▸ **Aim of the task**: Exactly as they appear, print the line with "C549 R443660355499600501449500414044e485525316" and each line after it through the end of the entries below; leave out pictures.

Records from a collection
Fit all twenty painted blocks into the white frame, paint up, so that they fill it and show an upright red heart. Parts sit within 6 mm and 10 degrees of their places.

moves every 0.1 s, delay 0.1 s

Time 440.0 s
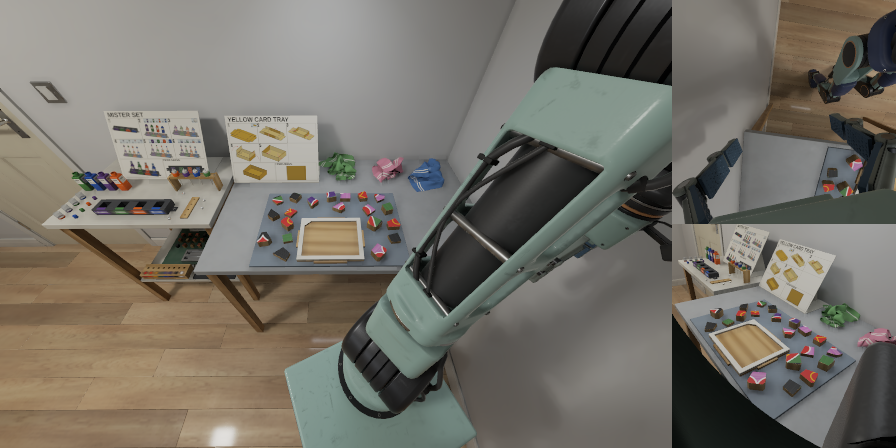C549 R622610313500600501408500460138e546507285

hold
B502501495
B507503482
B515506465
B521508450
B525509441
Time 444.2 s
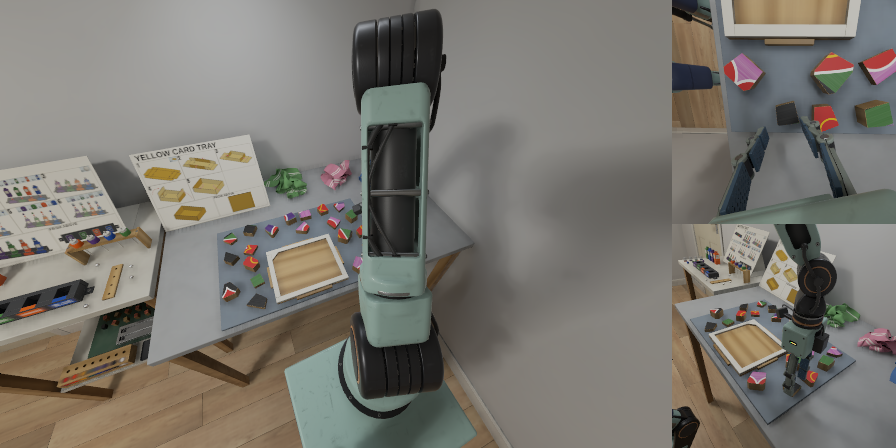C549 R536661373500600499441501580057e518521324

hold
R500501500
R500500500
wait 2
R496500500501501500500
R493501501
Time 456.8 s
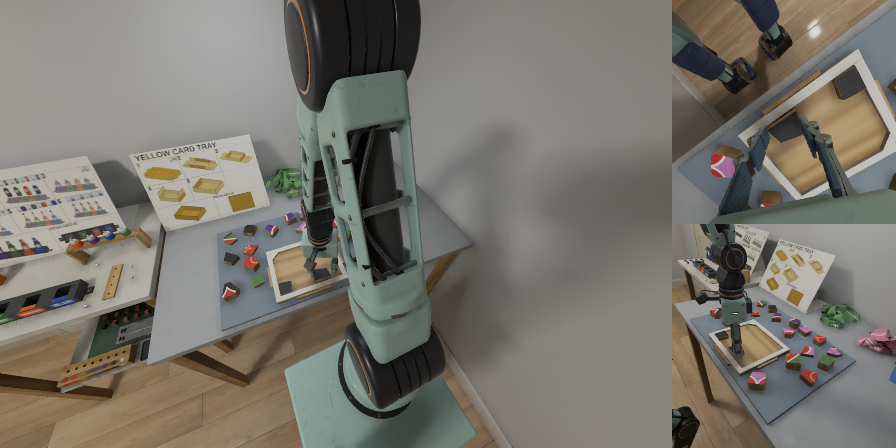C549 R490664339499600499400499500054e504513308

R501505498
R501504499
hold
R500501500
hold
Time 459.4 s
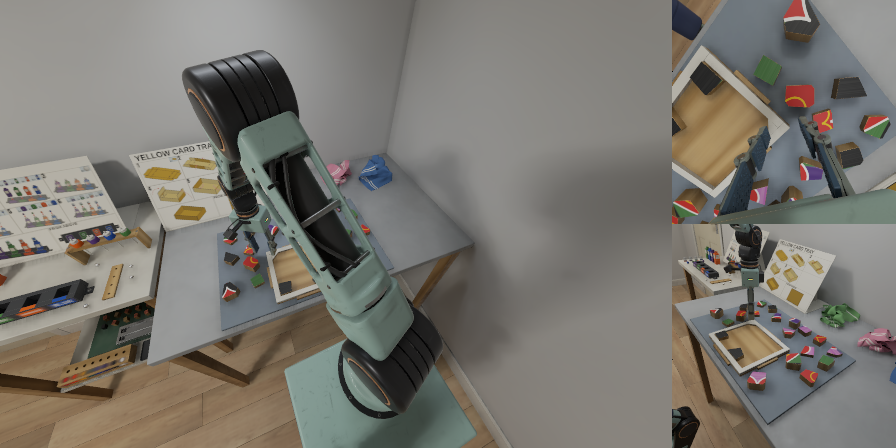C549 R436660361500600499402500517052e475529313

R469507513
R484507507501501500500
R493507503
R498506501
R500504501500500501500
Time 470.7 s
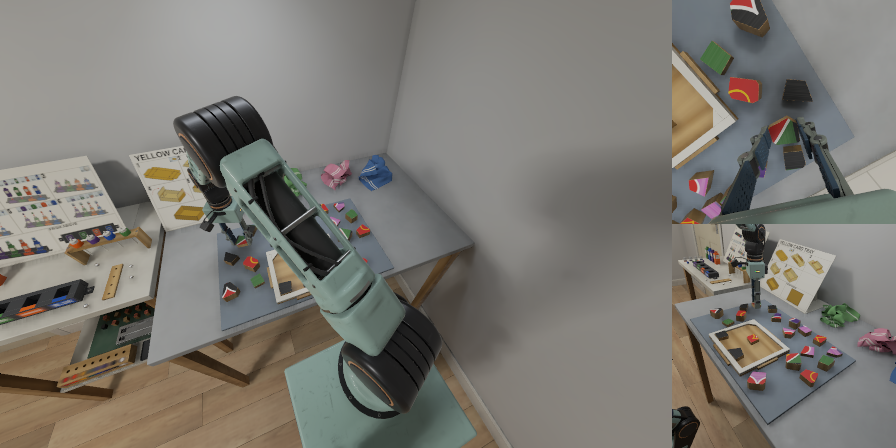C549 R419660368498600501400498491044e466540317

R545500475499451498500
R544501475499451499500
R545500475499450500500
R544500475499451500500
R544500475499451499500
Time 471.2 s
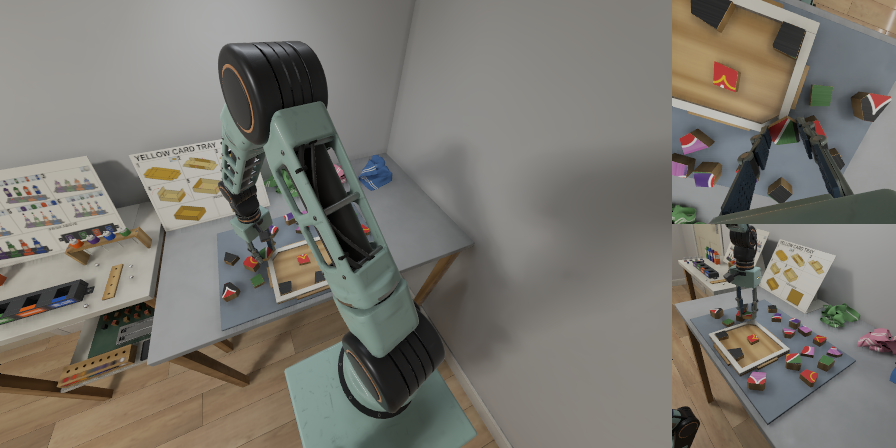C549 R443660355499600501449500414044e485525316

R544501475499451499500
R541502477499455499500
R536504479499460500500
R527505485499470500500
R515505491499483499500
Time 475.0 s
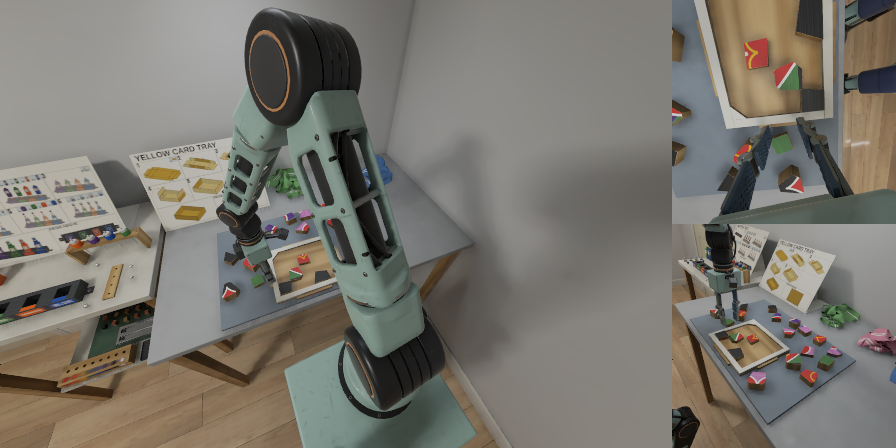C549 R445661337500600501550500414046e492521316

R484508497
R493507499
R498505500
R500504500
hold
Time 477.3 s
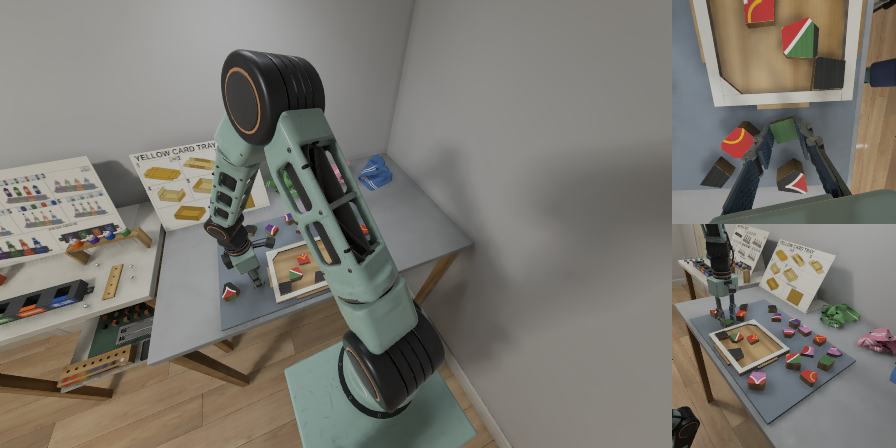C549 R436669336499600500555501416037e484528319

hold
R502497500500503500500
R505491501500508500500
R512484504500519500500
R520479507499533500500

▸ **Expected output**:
C549 R443660355499600501449500414044e485525316

R544501475499451499500
R541502477499455499500
R536504479499460500500
R527505485499470500500
R515505491499483499500
Time 475.0 s
C549 R445661337500600501550500414046e492521316

R484508497
R493507499
R498505500
R500504500
hold
Time 477.3 s
C549 R436669336499600500555501416037e484528319

hold
R502497500500503500500
R505491501500508500500
R512484504500519500500
R520479507499533500500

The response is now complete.